The discrepancy deals with the way the CPU processes bit strings one word at a time rather than one bit at a time. Throw in further complications with the pipeline parallelism and the two-stage store buffer and it’s not surprising that problems arise when accessing data so close to itself. To play it safe, an emulator should–just as Mednafen does–process bit strings one bit at a time, feeding modified output back as input if the destination overlaps the source.
Overlapping bit strings where the destination is located *before* the source doesn’t cause any anomalies on the hardware, even with a distance as small as 1 bit. Bit strings that coincide don’t cause any problems either.
Guy Perfect wrote:
To play it safe, an emulator should–just as Mednafen does–process bit strings one bit at a time, feeding modified output back as input if the destination overlaps the source.
I disagree. The emulator is supposed to be emulating the CPU, not what makes sense. If an emulator differs from hardware, even if it’s because of an “undocumented feature”, then it’s not properly emulating the hardware. If there’s a bug where 1+1=3, you shouldn’t be like “well… they meant that to be 2, so I’ll fix it for them”. Look at the errata sheet for a CPU… there are usually a LOT of things that aren’t quite right, but there’s no going back and changing it… so it becomoes a “feature” of the CPU.
DogP
It’s not an issue of being undocumented, it’s an issue of being undefined. When the destination string starts less than 64 bits after the source string, the output won’t be the same from one execution to the next.
Maybe you could simulate it by tossing a random number generator in there, but no matter how you slice it, you can’t match what the CPU is doing.
Is the output consistent across hardware resets? The V810 doesn’t have a RNG. There has to be *something* deterministically causing that undefined behavior. Not that I’m volunteering to find it… 😉
For the third time, the output isn’t the same between executions, let alone resets or whatever else. I was sitting there pressing the A button and watching the output be different every time.
Sorry, I must have missed the part where you clarified that it wasn’t the same across resets (fresh CPU and hardware state), in addition to being different across subsequent executions in the same program loop.
Guy Perfect wrote:
It’s not an issue of being undocumented, it’s an issue of being undefined. When the destination string starts less than 64 bits after the source string, the output won’t be the same from one execution to the next.Maybe you could simulate it by tossing a random number generator in there, but no matter how you slice it, you can’t match what the CPU is doing.
Sorry… I’ll admit that I didn’t re-read the entire thread… I just saw:
Guy Perfect wrote:
I must issue an apology to Mednafen. With regards to bit strings, even though its results differed from those on the Virtual Boy hardware, it didn’t implement them wrong.I also withdraw my praise for RealityBoy. With regards to bit strings, even though its results matched those on the Virtual Boy hardware, it didn’t implement them right.
which made me assume you were saying Mednafen was different than the hardware, yet somehow correct… while RealityBoy matched the hardware, but was somehow incorrect.

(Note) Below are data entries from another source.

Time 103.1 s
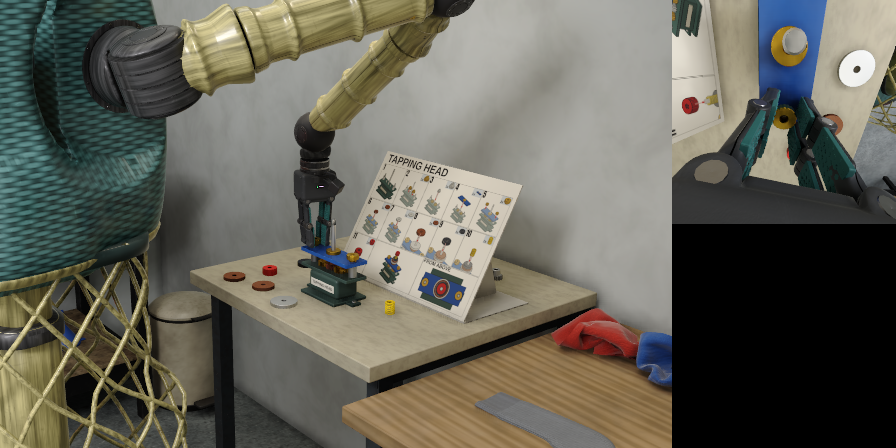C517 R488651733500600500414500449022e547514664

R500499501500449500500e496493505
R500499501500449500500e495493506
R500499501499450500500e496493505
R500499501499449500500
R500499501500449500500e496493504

But yes… while you say it’s different between executions, resets, etc… I find it hard to believe that it’s truly “random”, unless it’s causing a timing violation or collision on the bus or something. Other than that, the hardware has to be doing fixed operations… just not necessarily the right thing (possibly dependent on some internal state, or previous register value).

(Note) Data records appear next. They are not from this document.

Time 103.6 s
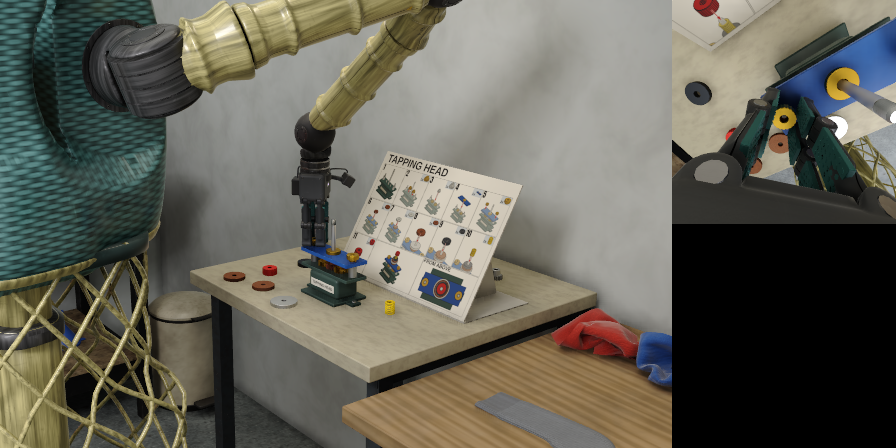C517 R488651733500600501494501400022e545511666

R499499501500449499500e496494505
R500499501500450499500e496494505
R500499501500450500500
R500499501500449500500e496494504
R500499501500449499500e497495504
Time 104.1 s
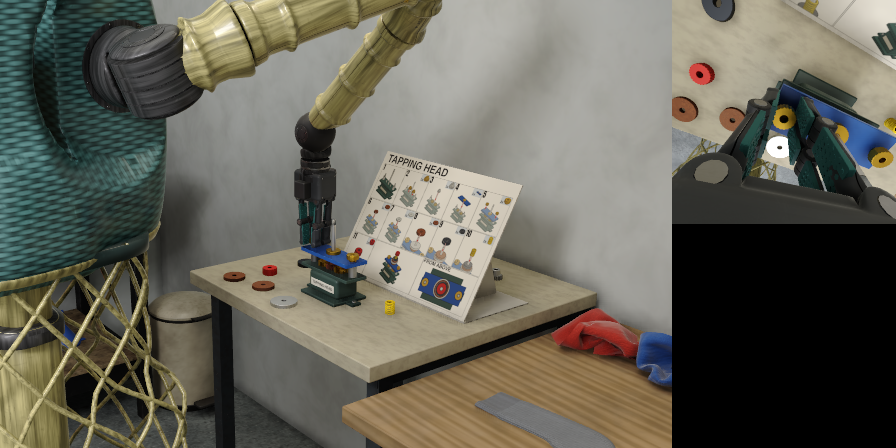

It’s been a long time since I’ve messed with bit string stuff (and I was never really THAT interested in it)… but is there somewhere that says this 64 bit limitation exists, or are you claiming that it’s a hardware bug? From looking at Table 5-13 in document # U10082EJ1V0UM00, it looks like any source and any destination is supposed to be possible.
DogP
I wasn’t able to find anything in any documentation about the destination being 1-63 bits after the source. Alls I can say is that when I put it through a physical test, it breaks, and it doesn’t break in quite the same way twice.